‘They shouldn’t be able to,’ he assures me, but I can see the sweat forming on his brow. ‘Let’s sit down, it’s going to be a while before this passes. You know, the insects were the one thing that nearly put me off coming on this whole trip.’ He smiles shakily.
‘You hate them too?’ I never knew. ‘Sorry about before, I just…’
‘Don’t worry about it, Scarlett. The minute after I heard them I knew what was coming. We’ve had several of these swarms since you’ve been away. If you’re out in it when they arrive…’

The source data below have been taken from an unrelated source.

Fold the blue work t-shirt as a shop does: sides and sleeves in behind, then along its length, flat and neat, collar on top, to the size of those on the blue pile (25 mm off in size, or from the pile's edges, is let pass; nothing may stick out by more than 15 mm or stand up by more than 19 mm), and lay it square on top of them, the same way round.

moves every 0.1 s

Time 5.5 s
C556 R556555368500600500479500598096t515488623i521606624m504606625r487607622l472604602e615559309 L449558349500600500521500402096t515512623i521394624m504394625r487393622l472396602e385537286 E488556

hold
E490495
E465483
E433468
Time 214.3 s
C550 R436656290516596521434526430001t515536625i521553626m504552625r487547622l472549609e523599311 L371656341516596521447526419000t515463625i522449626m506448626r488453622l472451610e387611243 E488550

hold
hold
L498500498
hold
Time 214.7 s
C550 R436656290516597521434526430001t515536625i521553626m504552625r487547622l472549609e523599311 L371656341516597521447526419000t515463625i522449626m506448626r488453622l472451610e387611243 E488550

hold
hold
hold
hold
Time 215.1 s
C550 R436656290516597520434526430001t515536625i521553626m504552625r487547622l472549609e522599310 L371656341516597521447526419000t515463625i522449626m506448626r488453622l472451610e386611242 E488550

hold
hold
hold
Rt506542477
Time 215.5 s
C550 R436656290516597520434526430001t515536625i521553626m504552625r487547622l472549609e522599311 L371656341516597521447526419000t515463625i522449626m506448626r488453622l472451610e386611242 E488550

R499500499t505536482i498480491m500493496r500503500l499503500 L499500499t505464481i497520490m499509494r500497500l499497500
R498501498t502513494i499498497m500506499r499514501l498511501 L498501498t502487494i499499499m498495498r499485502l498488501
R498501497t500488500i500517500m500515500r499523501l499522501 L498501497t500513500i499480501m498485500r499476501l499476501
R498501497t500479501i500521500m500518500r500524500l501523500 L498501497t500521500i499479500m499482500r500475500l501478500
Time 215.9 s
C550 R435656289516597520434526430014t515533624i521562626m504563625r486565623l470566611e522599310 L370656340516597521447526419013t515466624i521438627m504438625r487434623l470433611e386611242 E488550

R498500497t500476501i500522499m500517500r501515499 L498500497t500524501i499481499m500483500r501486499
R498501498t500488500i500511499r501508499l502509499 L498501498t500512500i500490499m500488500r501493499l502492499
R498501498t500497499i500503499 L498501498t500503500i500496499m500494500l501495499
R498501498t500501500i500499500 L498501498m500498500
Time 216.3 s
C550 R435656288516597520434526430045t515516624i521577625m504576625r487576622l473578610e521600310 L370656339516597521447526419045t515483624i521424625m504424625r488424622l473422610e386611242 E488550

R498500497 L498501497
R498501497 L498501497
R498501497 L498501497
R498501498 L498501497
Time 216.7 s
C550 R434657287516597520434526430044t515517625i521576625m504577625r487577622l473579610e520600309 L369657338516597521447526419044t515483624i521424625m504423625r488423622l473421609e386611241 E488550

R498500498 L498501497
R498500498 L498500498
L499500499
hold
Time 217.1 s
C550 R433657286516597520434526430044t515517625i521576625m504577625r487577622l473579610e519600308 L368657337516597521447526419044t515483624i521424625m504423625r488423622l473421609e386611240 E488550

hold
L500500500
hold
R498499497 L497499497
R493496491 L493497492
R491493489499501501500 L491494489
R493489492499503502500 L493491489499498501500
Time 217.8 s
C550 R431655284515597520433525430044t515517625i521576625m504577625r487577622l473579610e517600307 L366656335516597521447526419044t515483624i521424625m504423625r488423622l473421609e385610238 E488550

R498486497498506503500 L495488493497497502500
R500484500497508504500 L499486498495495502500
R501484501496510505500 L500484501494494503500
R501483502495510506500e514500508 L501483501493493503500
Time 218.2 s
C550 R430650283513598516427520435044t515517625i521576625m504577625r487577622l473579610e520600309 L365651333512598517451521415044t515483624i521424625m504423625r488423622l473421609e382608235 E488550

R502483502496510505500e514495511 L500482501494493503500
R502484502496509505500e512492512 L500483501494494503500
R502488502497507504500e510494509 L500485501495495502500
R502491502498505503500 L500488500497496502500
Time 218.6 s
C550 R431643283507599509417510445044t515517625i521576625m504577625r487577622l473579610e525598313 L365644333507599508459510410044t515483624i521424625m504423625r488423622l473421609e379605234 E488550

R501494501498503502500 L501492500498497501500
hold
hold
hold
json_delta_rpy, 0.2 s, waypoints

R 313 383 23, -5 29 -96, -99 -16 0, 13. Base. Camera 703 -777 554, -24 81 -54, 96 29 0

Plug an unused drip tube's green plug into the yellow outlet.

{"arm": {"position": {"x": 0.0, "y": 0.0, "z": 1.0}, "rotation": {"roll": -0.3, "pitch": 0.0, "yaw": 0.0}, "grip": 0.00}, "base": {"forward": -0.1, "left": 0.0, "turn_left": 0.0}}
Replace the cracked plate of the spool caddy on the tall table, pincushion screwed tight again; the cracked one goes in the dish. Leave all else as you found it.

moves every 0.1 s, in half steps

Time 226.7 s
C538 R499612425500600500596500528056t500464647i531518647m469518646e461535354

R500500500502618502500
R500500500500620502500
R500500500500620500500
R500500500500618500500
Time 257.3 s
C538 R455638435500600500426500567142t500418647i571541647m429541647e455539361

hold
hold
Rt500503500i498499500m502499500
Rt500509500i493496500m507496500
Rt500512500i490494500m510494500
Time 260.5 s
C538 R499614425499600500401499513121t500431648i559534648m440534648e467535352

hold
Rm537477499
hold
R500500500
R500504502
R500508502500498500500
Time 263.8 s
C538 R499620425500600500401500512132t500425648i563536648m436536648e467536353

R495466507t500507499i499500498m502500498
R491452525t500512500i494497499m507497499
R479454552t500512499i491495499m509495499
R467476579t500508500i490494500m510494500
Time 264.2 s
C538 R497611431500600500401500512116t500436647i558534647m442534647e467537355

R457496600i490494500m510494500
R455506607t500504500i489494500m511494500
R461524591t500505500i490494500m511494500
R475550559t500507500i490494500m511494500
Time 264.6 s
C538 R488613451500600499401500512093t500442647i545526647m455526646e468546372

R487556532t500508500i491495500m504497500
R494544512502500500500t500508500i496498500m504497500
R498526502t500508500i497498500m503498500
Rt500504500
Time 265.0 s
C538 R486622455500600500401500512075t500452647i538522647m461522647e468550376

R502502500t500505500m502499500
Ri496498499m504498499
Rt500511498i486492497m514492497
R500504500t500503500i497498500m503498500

‘Yeah. I can imagine. At least there won’t be any of these waiting for you when you go back to Tokyo, eh? That’s one advantage to leaving Brazil.’ Despite steeling myself to try and stop, I’m trembling pretty hard. I just can’t help it and he must think I’m such a wuss. The swarm is still passing overhead. The noise coming from outside is almost deafening. Somehow we’re
now both sitting bunched up together on the groundsheet and he’s got his arm comfortably around my shoulders…
‘You’ll have that job at Tokyo Uni to go back to, I guess?’ I say to distract us, shouting above the sound of millions of insect wings. He always seemed dead keen on the lectureship idea but now he shakes his head despondently.
‘I won’t…I won’t be getting an offer for that job, Scarlett. It was always contingent on my doing well in this post. I think they expected me to get the award. That’s why they were mooting it, but…look, forget it.’ He taps my arm consolingly. ‘Just before that mozzie storm arrived I heard some good news over the car radio…’
‘What d’you mean you won’t be getting that job?’ I question. ‘I thought you’d already been offered it? What’ll you do if you don’t teach?’
He shrugs, trying to brush off how much it matters to him but I can see how very much it does. He looks at me silently. The electric drill noise outside is beginning to fade as rapidly as it came.
‘I am not going to win the Klausmann, so I will not be offered the post,’ he says simply. ‘Perhaps I can work in my brother’s electrical shop till I sort out something else.’
‘In an electrical shop?’ My eyes widen at the thought. ‘That would be a complete waste of everything you know. Besides, you’re the cleverer of the two of us. We both know that. You might still win it.’
‘Perhaps it was you who was the cleverer one, though?’ He looks at me sidelong and unlinks our arms. He reaches for a towel to wipe his face with.
‘How so?’
‘Getting in with Almeira. That was your smartest move, no?’
‘I never…I never wanted to go with Gui for that reason, Emoto. I was cool towards him for ages precisely because I didn’t want to use him.’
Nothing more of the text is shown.